2 . Concurrence - Procédure administrative - Décision de la Commission constatant une infraction - Exclusion des éléments de preuve non communiqués à l' entreprise destinataire

3 . Concurrence - Procédure administrative - Communication des griefs - Contenu nécessaire

4 . Concurrence - Position dominante - Marché en cause - Marchés regroupant l' ensemble des produits aptes à satisfaire des besoins constants et peu interchangeables

( Traité CEE, art . 86 )

5 . Concurrence - Position dominante - Existence - Détention de parts de marché extrêmement importantes - Indice généralement suffisant

( Traité CEE, art . 86 )

6 . Concurrence - Position dominante - Abus - Notion

( Traité CEE, art . 86 )

7 . Concurrence - Position dominante - Abus - Pratique de prix inférieurs aux coûts dans le but d' éliminer un concurrent

( Traité CEE, art . 86 )

8 . Concurrence - Position dominante - Abus - Pratique de prix inférieurs aux coûts de production - Justification - Alignement sur un concurrent - Conditions - Concurrent menant une politique indépendante

( Traité CEE, art . 86 )

9 . Concurrence - Position dominante - Abus - Obtention de renseignements sur les conditions consenties par les concurrents dans le cadre d' un plan d' élimination de ceux-ci

( Traité CEE, art . 86 )

10 . Concurrence - Position dominante - Abus - Contrats d' approvisionnement exclusif

( Traité CEE, art . 86 )

Sommaire

1 . Le respect des droits de la défense dans la procédure d' application des règles de concurrence exige que l' entreprise intéressée ait été en mesure de faire connaître utilement son point de vue sur les documents retenus par la Commission dans les constatations qui sont à la base de la décision . Toutefois, aucune disposition ne prescrit à la Commission l' obligation de divulguer ses dossiers aux parties intéressées .
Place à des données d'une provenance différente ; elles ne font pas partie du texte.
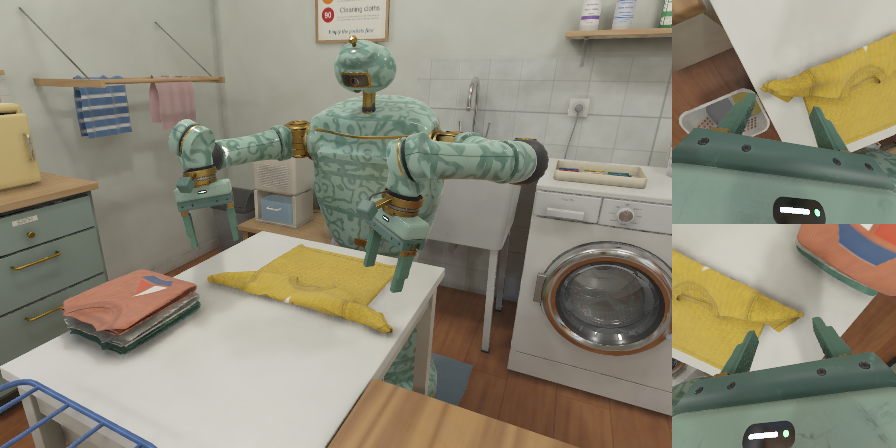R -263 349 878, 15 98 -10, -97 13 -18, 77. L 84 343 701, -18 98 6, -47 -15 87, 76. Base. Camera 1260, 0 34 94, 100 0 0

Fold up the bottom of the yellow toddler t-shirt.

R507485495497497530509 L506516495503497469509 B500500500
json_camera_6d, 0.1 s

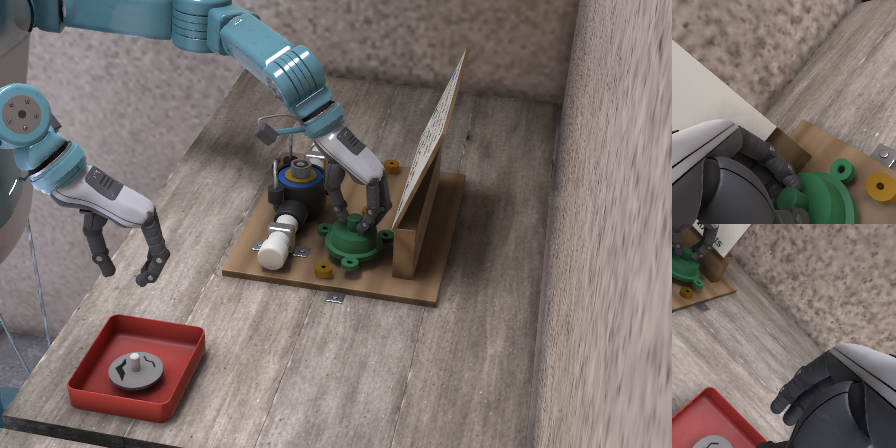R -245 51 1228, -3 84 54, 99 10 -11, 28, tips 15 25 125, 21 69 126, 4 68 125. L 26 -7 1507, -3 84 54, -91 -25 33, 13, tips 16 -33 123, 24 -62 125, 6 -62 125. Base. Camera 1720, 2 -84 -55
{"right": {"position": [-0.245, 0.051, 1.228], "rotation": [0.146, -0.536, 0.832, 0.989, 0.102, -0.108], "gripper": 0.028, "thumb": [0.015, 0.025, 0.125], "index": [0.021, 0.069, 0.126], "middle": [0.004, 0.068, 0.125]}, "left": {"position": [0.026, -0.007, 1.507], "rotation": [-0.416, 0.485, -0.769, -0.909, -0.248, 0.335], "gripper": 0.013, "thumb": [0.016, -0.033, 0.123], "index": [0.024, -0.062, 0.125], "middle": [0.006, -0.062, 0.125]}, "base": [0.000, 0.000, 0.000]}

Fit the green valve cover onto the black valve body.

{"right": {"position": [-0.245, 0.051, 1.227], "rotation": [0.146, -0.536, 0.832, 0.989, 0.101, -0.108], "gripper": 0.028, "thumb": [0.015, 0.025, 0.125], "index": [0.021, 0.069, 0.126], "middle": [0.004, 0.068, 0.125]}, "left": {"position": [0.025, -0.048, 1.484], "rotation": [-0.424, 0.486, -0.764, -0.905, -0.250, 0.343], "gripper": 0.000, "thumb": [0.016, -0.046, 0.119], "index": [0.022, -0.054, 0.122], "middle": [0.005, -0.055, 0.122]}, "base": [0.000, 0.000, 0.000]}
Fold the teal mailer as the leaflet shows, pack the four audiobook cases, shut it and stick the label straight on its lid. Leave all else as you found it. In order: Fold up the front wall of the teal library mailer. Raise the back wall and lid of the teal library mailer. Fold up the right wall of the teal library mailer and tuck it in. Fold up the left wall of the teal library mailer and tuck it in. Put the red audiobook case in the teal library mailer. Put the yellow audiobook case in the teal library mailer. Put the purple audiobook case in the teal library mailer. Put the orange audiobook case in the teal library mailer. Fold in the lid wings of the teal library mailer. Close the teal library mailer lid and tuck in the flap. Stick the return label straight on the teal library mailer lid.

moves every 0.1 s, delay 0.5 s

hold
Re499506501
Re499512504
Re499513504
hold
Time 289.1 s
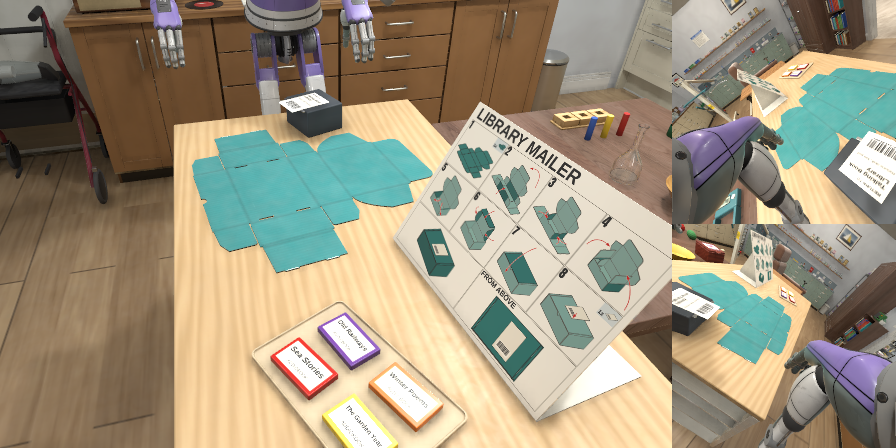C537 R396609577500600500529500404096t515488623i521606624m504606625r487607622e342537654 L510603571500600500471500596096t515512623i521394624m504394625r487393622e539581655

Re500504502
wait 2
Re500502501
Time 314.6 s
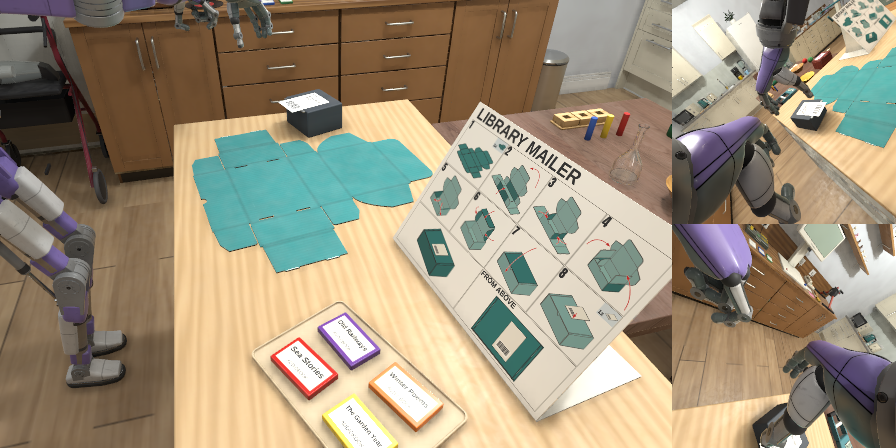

2 . Lorsque la Commission arrête une décision retenant une infraction aux règles de concurrence à la charge d' une entreprise, elle ne peut se fonder sur des documents dont ladite entreprise n' a pas reçu communication durant la procédure administrative ayant précédé l' adoption de cette décision .

3 . La communication des griefs doit énoncer, de manière claire, les faits sur lesquels se base la Commission ainsi que la qualification qui leur est donnée .

4 . Dans l' examen de la position, éventuellement dominante, d' une entreprise sur un marché déterminé, les possibilités de concurrence doivent être appréciées dans le cadre du marché regroupant l' ensemble des produits qui, en fonction de leurs caractéristiques, sont particulièrement aptes à satisfaire des besoins constants et sont peu interchangeables avec d' autres produits .

5 . Sauf circonstances exceptionnelles, des parts de marché extrêmement importantes constituent par elles-mêmes la preuve de l' existence d' une position dominante . Tel est le cas d' une part de marché de 50 %.

6 . La notion d' exploitation abusive est une notion objective qui vise les comportements d' une entreprise en position dominante qui sont de nature à influencer la structure d' un marché où, à la suite précisément de la présence de l' entreprise en question, le degré de concurrence est déjà affaibli et qui ont pour effet de faire obstacle, par le recours à des moyens différents de ceux qui gouvernent une compétition normale des produits ou services sur la base des prestations des opérateurs économiques, au maintien du degré de concurrence existant encore sur le marché ou au développement de cette concurrence .

7 . L' article 86 du traité interdit à une entreprise dominante d' éliminer un concurrent et de renforcer ainsi sa position en recourant à des moyens autres que ceux qui relèvent d' une concurrence par les mérites . Dans cette perspective, toute concurrence par les prix ne peut toutefois être considérée comme légitime .

Des prix inférieurs à la moyenne des coûts variables ( c' est-à-dire de ceux qui varient en fonction des quantités produites ), par lesquels une entreprise dominante cherche à éliminer un concurrent, doivent être considérés comme abusifs . Une entreprise dominante n' a en effet aucun intérêt à pratiquer de tels prix, si ce n' est celui d' éliminer ses concurrents pour pouvoir, ensuite, relever ses prix en tirant profit de sa situation monopolistique, puisque chaque vente entraîne pour elle une perte, à savoir la totalité des coûts fixes ( c' est-à-dire de ceux qui restent constants quelles que soient les quantités produites ), et une partie au moins des coûts variables afférents à l' unité produite .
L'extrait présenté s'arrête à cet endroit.